In 2018 Israel formed a new long-range rocket unit that was initially equipped with ground-launched LORA. A consortium of Israeli defense firms developed and introduced LORA in 2007. Back then it was noted that the Israeli weapon was similar to the U.S. ATACMS. Each LORA missile weighed up to 1.8 tons depending on which types of warheads (400 to 600 kg) carried. Normally range is 300 kilometers but that can be extended to 400 kilometers with a lighter warhead. GPS guidance is standard, as is jam-proof INS backup. GPS will put the warhead within 10 meters (30 feet) of the aim point. INS will do the same but within 30 meters.

LORA was an improvement on the American ATACMS (introduced in 1986), and one version was fired from a MLRS launcher that normally carried six of the standard 227mm MLRS rockets. Both LORA and ATACMs are 610mm rockets that weigh about the same and use GPS/INS guidance system. Both are basically short-range ballistic missiles. Where LORA differed was in that it was carried, four to a sealed launcher, on a heavy truck. Moreover, LORA was designed from the beginning to be operated from ships and to use additional guidance system options. The one that was known about was a two-way video link that enabled an operator to confirm the target, abort of necessary and also adjust aim to make it a bit more accurate. Israel has other guidance system options that are not advertised, like a pattern matching system that will provide even more accuracy and is jam-proof (no GPS or radio link). In short, LORA approached its target at a faster (hypersonic) speed than ATACMS because LORA operated more like a ballistic missile. That meant LORA went higher before turning down towards the target. LORA also had a more accurate terminal guidance system.

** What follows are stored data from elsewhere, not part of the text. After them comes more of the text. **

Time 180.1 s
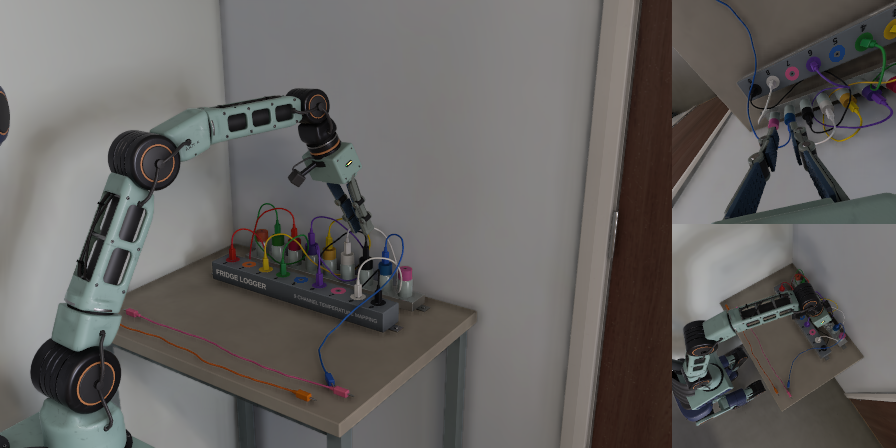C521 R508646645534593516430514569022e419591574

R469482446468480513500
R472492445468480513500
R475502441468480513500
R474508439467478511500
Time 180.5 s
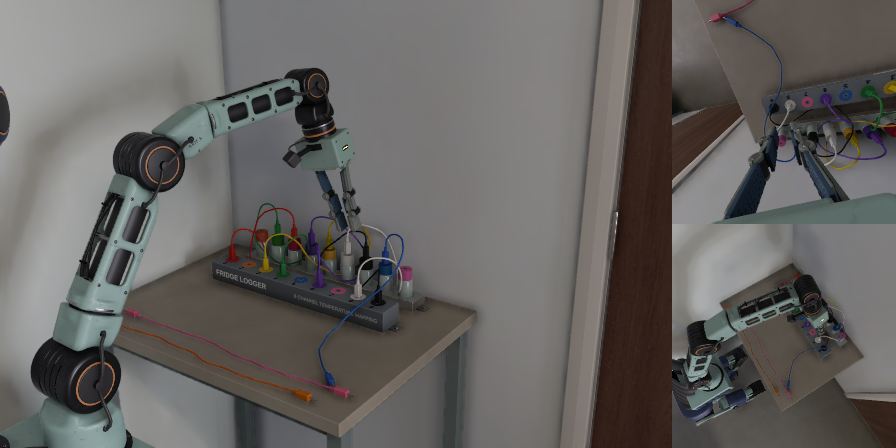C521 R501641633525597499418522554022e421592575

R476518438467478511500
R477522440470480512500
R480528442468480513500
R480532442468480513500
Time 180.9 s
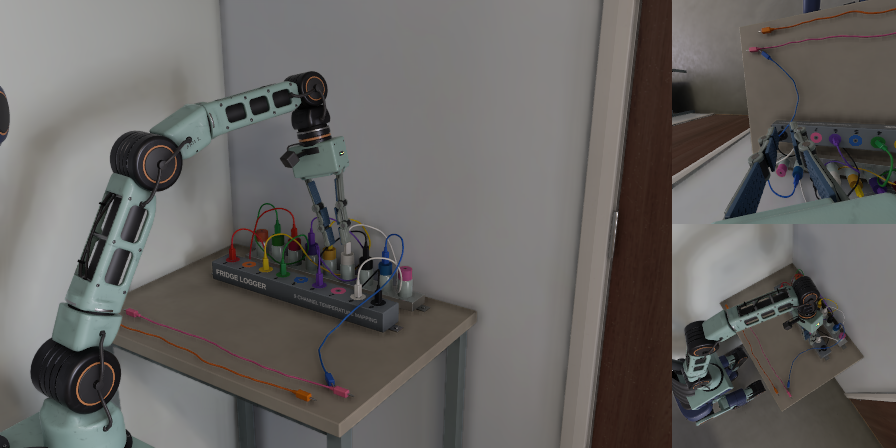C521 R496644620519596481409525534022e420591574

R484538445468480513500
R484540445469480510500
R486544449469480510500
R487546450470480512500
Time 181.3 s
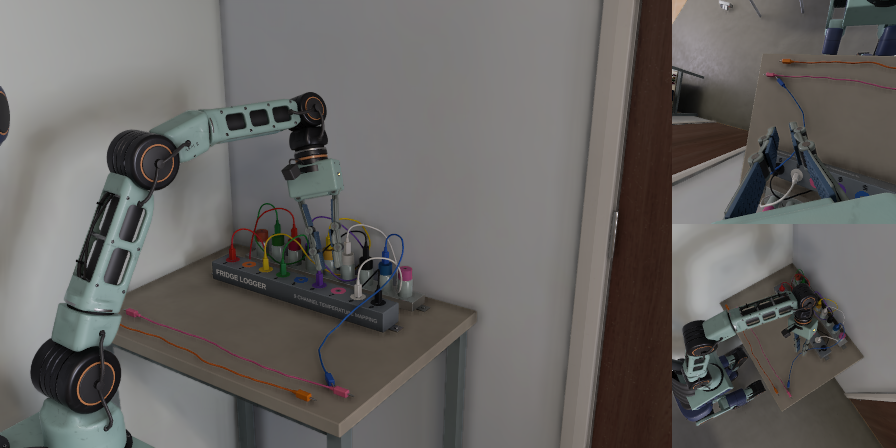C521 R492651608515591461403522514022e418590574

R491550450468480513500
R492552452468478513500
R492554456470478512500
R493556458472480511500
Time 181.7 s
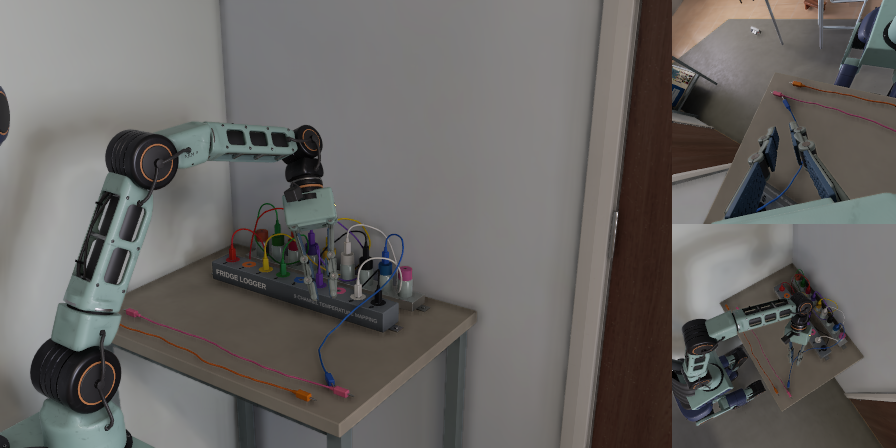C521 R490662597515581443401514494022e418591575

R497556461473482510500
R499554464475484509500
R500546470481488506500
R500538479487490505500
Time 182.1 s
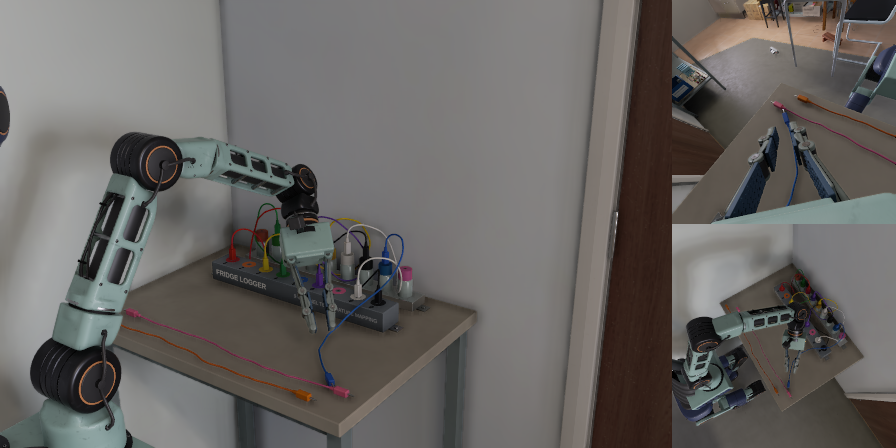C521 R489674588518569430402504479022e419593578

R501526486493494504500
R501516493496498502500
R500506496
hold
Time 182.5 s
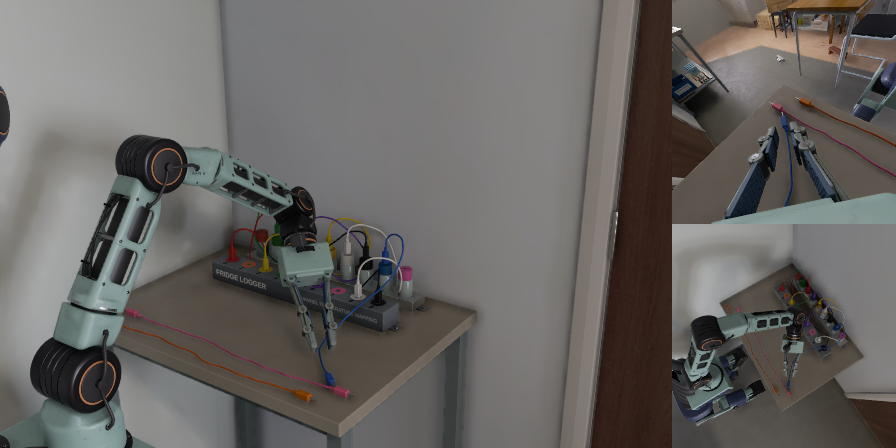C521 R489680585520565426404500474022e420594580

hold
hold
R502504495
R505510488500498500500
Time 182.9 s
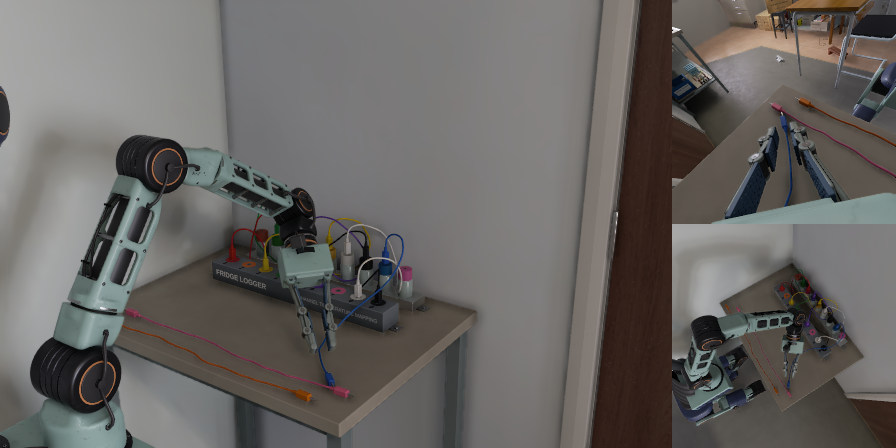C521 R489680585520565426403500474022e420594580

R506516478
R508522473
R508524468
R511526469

In 2017 Israel announced a successful test of a new version of its LORA system that can be mounted and fired from standard shipping containers. The test involved a truck hauling a shipping container parked on a ship deck. The containerized LORA uses a minimum of two containers; one containing four missiles each in the standard sealed container, and the standard electric (not hydraulic) system to point the missile skyward so it will be fired without the rocket blast damaging the ship. Another container contains the control center and some maintenance and test equipment. In the original ship-launched version, the launch center electronics were installed in the ship CIC (Combat Information Center) like other fire control equipment. A ship could carry four or more containers with launchers and the container version could also be used on land with the containers mounted on any heavy truck or tractor-trailer designed to carry those containers. The new container system also makes it easier to add more firepower to existing warships or even unarmed naval support vessels. LORA also has ground (and bunker) penetrating conventional warheads for LORA. Each LORA missile is transported and fired from a sealed container that only had to be checked once every five years.

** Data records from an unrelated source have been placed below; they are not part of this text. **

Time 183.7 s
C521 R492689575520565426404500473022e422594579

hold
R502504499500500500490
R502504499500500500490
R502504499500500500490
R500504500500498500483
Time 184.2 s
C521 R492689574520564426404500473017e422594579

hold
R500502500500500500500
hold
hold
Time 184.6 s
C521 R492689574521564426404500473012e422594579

Israel is using its experience with LORA to design and build more long-range (300 kilometers or more) guided rockets to take over missions previously handled by manned aircraft. In addition to LORA, there is also the experience with loitering munitions. Israel now has a ground-launched version of its air-launched Delilah cruise missile. Delilah saw combat for the first time during the 2006 war with Hezbollah. Delilah is a 1.3 ton weapon, with a range of 250 kilometers and a 30 kg (66 pounds) warhead. It uses GPS, inertial systems and onboard vidcam for guidance. Delilah is designed to cruise around, taking and transmitting vidcam images to detect the right target, then attacking. In Lebanon, it was used to attack trucks carrying missiles. Delilah can stay in the air for up to half an hour and has been used in Syria several times during 2018 to destroy air defense systems. The ground-launched Delilah is meant for any type of target. There was always talk of a longer range Delilah and, now that there is a ground-launched version, a longer range (at least 500 kilometers) version might be a useful addition to the long-range missile artillery unit.